Stirling Work
November 2019 Issue
I wouldn’t be surprised if a few of you are reading this at the end of the Whathouse Awards. On your way home – or even already in bed?
I wouldn’t be surprised if you’re a little tipsy and dipping into this piece to ease yourself under the purple cloak of sleep - to arise fresh faced in the morning remembering fondly the prize you won the night before.
I wouldn’t be surprised if it was a good and worthy prize – and you deserved it.
But what was it for?
Was the prize really for you? – or was it really aimed at something else – with you lucky enough to get caught in the cross hairs.
That’s not to take anything away from what I’m sure is your great piece of work but I’ve been thinking about this wider issue quite a bit recently – as one of the most important prizes in my profession was awarded last month – the RIBA Stirling Prize.
Unfortunately, a brief trawl through the history of the prize (it’s only a little over 20 years old) shows an absolute dearth of housing schemes.
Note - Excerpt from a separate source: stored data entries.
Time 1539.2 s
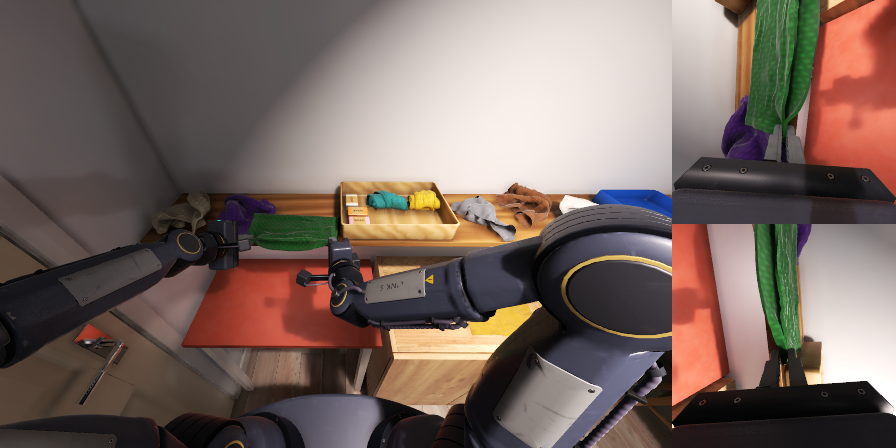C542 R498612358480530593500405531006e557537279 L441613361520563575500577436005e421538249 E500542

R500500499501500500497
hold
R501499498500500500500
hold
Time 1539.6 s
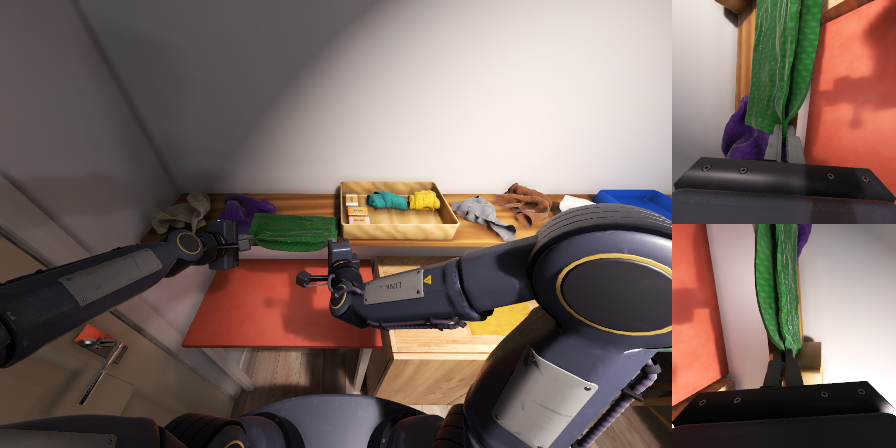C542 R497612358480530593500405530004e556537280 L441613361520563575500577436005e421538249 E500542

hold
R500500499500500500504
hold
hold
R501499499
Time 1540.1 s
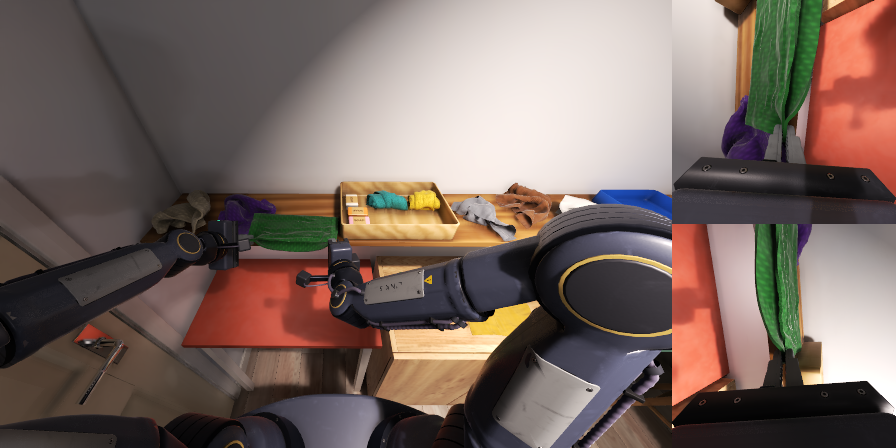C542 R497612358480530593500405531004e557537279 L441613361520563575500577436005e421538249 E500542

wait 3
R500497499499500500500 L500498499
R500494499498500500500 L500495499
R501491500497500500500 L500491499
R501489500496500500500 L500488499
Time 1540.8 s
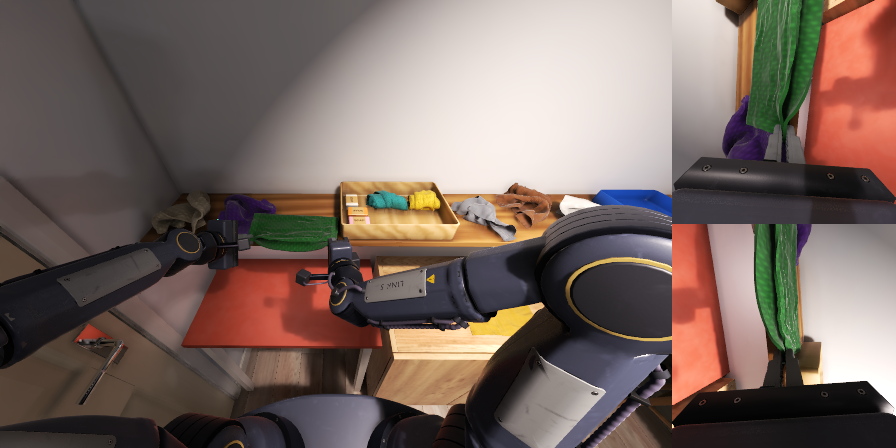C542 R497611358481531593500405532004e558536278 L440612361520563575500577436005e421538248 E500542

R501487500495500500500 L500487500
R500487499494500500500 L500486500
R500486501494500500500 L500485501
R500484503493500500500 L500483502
The two that show up are the Accordia housing scheme in Cambridge by Countryside Properties and Astley Castle in Warwickshire (yes – a castle - welcome to the 21st century).
The Accordia scheme was one of my favourite winners – it really looked like housing that could nurture a community, with good quality spaces between the buildings, front gardens, front doors – stuff like that – and 30% of it was ‘affordable’. It was also not in the least pastiche – it’s most obvious reference to its vernacular context (Cambridge) was the buff stock brick used pretty much throughout.
It’s a tragedy that it was never entered for the WhatHouse Awards – I’m sure it would have won plenty.
This year the Stirling Prize was scooped by a 100% affordable housing scheme in Norwich, commissioned, funded and built entirely by the local authority to Passivhaus standards (for £1,850/sqm). So Zeitgeist-y it hurts. Like Accordia it’s another scheme that, this time understandably, was not entered for the WhatHouse awards. But they have an excuse for not entering - they are literally not in the market – none of the houses are for sale – thought that’s not to say that they don’t offer important lessons to private housebuilders.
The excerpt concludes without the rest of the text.